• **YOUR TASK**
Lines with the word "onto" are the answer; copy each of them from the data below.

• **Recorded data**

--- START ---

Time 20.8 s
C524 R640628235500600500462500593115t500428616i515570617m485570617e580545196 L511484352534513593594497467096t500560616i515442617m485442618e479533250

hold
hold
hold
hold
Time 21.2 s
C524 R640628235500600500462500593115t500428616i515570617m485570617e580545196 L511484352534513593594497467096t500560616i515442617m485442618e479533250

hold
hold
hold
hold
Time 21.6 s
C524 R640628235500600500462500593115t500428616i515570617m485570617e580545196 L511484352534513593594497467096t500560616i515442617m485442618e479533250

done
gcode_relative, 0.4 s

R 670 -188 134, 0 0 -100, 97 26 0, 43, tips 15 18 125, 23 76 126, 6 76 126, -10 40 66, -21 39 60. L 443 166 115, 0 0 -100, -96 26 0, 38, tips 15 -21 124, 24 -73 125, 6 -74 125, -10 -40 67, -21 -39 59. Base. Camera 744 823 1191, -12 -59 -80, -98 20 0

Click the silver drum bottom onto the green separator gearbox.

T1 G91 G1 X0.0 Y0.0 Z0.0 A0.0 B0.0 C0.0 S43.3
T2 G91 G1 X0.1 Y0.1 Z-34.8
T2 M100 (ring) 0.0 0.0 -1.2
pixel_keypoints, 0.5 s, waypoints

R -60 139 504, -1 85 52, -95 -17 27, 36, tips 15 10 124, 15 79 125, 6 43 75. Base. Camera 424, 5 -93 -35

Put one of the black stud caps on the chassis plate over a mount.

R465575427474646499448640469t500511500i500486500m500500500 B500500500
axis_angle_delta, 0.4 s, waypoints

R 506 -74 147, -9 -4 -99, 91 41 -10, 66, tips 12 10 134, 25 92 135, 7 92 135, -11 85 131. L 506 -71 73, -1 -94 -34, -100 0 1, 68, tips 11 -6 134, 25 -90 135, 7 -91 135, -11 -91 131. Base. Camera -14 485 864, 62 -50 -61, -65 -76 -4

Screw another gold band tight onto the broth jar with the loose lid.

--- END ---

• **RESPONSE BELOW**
Click the silver drum bottom onto the green separator gearbox.
Screw another gold band tight onto the broth jar with the loose lid.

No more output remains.